Business Analytics: Why Not Experiment?

I recently came across a couple good articles on business experimentation from my meanderings of more than 30 LinkedIn group discussions. Randomized experiments or related quasi-experimental designs for measurement are now part and parcel of evidence-based business. Indeed, whether you refer to the focus as data-driven, super-crunching or big data analytics, central to them all are large data sets, statistics/machine learning algorithms and sophisticated designs.

Writing in the European Business Review, Harvard Business School professor Stefan Thomke derides what he sees as the current obsession with cost-side optimization and standardization — “Six Sigmaing” — which he feels may ultimately come back to haunt practicing companies:

“Such organizations leave themselves vulnerable to underinvesting in experimentation and variation, which are the lifeblood of innovation … And it is only through such experimentation, which might include structured cause-and-effect tests, informal trial-and-error experiments, and rigorous randomized field trials, that companies can unlock their true capacity for innovation.”

The poster children for the innovation problem, according to Thomke, are 3M and now-departed CEO W. James McNerney Jr., who built a Six Sigma reputation at General Electric. Under McNerney’s leadership and process improvement prioritization, 3M started losing its innovation edge, with new product revenue dropping from 33 to 25 percent of sales.

If Six Sigma is preoccupied with the cost side of P&L, then innovation and experimentation are more concerned with revenue. Thomke argues that in a downturn such as the world economy has recently experienced, it’s important to step on the innovation accelerator — “those companies that maintain their experimentation when business is slow will be all the more prepared when the market eventually picks up.”

For Thomke, innovation requires experimentation, since in the complex business world, passive observation and exploration are generally not enough to discern complex environments and linkages among variables. Properly designed and implemented experiments, on the other hand, can shed light on important causal relationships. For example, “randomized field trials can help companies determine whether specific changes, such as a new layout for a chain of retail stores, will lead to improved performance (a significant bump in sales).” And medical researchers can determine the efficacy of a new treatment by executing a trial that randomly assigns patients to treatment/control groups and comparing outcome measures.

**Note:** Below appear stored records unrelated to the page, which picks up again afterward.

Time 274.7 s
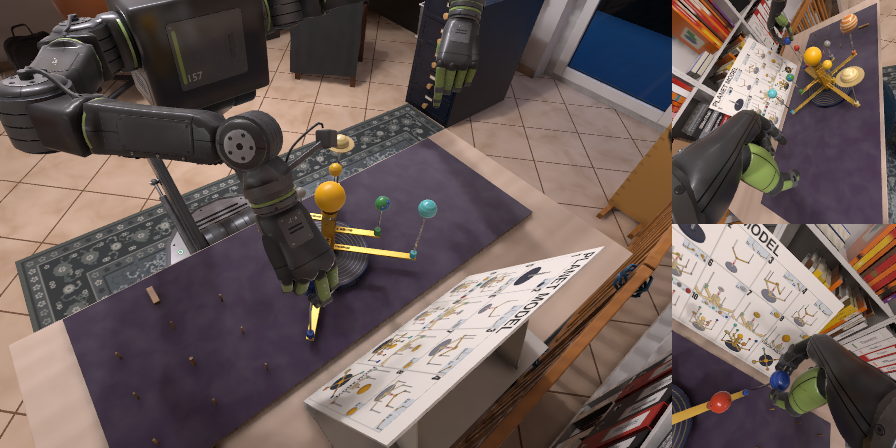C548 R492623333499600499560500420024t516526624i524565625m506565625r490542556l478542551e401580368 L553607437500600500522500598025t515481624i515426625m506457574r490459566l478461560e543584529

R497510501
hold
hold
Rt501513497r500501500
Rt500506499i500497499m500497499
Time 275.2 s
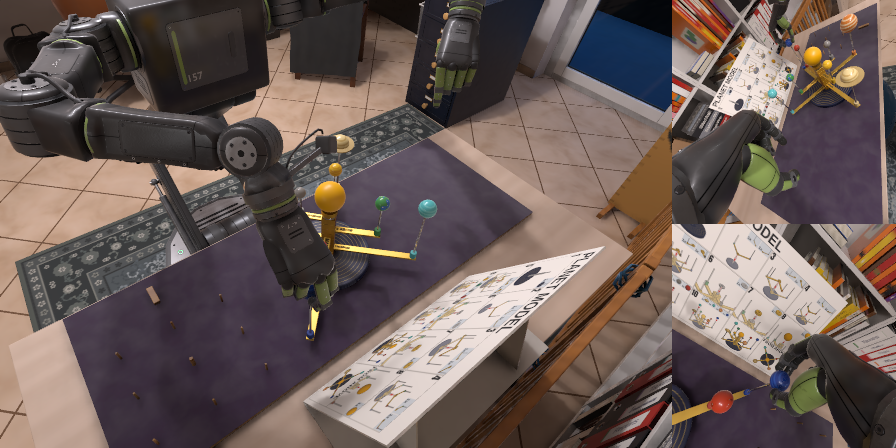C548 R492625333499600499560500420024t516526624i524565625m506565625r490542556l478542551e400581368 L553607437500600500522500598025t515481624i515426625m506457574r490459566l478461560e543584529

Even properly executed experiments — those with high internal validity — can still suffer from external validity shortcomings if the sample isn’t representative of the larger population or the findings don’t generalize beyond the specific experimental settings.

The good news for business innovators is that experimentation has never been cheaper. Many B2C companies design, implement and analyze thousands of experiments weekly, fueled by Internet access to customers and inexpensive technologies. Amazon and Google users participate in trials almost every time they log in.

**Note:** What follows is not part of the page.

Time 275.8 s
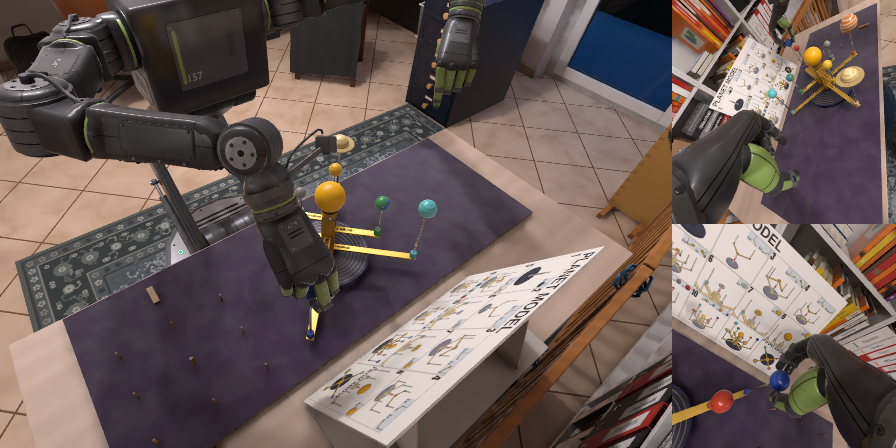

Thomke's doctrine appears not to have been lost on 3M replacement CEO George Buckley, who countermanded many of his predecessor’s dictums, increasing the R&D budget and unshackling the research scientists, tellingly stating: “Invention is by its very nature a disorderly process ... You can’t put a Six Sigma process into that area and say, well, I’m getting behind on invention, so I’m going to schedule myself for three good ideas on Wednesday and two on Friday. That’s not how creativity works.”

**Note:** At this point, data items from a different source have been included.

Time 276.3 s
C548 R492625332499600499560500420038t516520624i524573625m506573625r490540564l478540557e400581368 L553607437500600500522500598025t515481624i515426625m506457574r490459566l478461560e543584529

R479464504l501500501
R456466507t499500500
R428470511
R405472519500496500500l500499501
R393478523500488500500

Behavioral economist Dan Ariely is frustrated with business reluctance to experiment as well: “I’ve often tried to help companies do experiments, and usually I fail spectacularly,” he notes, citing personal unfulfilled consultations in marketing and HR.

Ariely offers two psychological explanations for organizational apprehension over experimentation. First, adoption of the experimental method mandates that business trade off short-term losses for the potential of longer-term gains. And that’s only the potential for gain. The experimental mentality means accepting that you’ll often fail – and of course retain management support in the process. In the what-have-you-done-for-me-this-quarter mentality, that accommodation may not fly.  

Second is the sense of security – or maybe just cognitive dissonance – that derives from having highly-paid experts make strategic choices. Historically, companies have been much more comfortable adopting the recommendations of experts over those of cold analytics. I suspect experts have been more comfortable with that situation as well!

But that’s changing. Some of the business consultants I’ve worked with in the past and watched pooh-pooh analytics are now on the bandwagon. The major strategy and business consultancies are aggressively establishing big data and analytics practices. And the notion that analytics trumps experts for many predictive decisions is almost universally accepted now, even if grudgingly by some. This is assuredly good news for business.